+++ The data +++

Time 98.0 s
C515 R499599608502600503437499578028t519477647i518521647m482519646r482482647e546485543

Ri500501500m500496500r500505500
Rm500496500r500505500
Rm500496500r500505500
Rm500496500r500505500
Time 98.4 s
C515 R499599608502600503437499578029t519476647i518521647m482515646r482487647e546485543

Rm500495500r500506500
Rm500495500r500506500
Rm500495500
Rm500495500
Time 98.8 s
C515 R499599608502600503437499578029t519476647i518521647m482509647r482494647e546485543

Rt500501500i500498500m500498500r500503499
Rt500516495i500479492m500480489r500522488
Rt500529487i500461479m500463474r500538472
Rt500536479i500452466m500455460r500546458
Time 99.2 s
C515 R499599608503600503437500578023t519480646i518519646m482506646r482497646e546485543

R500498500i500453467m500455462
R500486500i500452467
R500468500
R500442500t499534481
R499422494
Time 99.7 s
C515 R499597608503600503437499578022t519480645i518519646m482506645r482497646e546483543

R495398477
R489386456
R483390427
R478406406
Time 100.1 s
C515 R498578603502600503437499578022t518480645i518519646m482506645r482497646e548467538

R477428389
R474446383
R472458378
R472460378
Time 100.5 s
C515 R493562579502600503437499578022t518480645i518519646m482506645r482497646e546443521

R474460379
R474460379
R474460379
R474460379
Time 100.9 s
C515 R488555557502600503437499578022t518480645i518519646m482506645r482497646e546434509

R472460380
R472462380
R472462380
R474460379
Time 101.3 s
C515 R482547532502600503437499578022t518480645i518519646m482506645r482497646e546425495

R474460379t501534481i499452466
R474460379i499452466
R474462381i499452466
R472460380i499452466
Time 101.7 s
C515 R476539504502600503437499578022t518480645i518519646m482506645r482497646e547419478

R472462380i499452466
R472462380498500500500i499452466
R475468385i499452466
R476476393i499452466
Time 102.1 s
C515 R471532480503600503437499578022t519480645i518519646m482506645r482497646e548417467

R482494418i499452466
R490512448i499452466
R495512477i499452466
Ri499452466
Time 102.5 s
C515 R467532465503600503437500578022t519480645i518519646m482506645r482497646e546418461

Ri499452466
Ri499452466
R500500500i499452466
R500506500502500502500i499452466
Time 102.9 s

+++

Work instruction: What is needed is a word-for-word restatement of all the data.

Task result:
Time 98.0 s
C515 R499599608502600503437499578028t519477647i518521647m482519646r482482647e546485543

Ri500501500m500496500r500505500
Rm500496500r500505500
Rm500496500r500505500
Rm500496500r500505500
Time 98.4 s
C515 R499599608502600503437499578029t519476647i518521647m482515646r482487647e546485543

Rm500495500r500506500
Rm500495500r500506500
Rm500495500
Rm500495500
Time 98.8 s
C515 R499599608502600503437499578029t519476647i518521647m482509647r482494647e546485543

Rt500501500i500498500m500498500r500503499
Rt500516495i500479492m500480489r500522488
Rt500529487i500461479m500463474r500538472
Rt500536479i500452466m500455460r500546458
Time 99.2 s
C515 R499599608503600503437500578023t519480646i518519646m482506646r482497646e546485543

R500498500i500453467m500455462
R500486500i500452467
R500468500
R500442500t499534481
R499422494
Time 99.7 s
C515 R499597608503600503437499578022t519480645i518519646m482506645r482497646e546483543

R495398477
R489386456
R483390427
R478406406
Time 100.1 s
C515 R498578603502600503437499578022t518480645i518519646m482506645r482497646e548467538

R477428389
R474446383
R472458378
R472460378
Time 100.5 s
C515 R493562579502600503437499578022t518480645i518519646m482506645r482497646e546443521

R474460379
R474460379
R474460379
R474460379
Time 100.9 s
C515 R488555557502600503437499578022t518480645i518519646m482506645r482497646e546434509

R472460380
R472462380
R472462380
R474460379
Time 101.3 s
C515 R482547532502600503437499578022t518480645i518519646m482506645r482497646e546425495

R474460379t501534481i499452466
R474460379i499452466
R474462381i499452466
R472460380i499452466
Time 101.7 s
C515 R476539504502600503437499578022t518480645i518519646m482506645r482497646e547419478

R472462380i499452466
R472462380498500500500i499452466
R475468385i499452466
R476476393i499452466
Time 102.1 s
C515 R471532480503600503437499578022t519480645i518519646m482506645r482497646e548417467

R482494418i499452466
R490512448i499452466
R495512477i499452466
Ri499452466
Time 102.5 s
C515 R467532465503600503437500578022t519480645i518519646m482506645r482497646e546418461

Ri499452466
Ri499452466
R500500500i499452466
R500506500502500502500i499452466
Time 102.9 s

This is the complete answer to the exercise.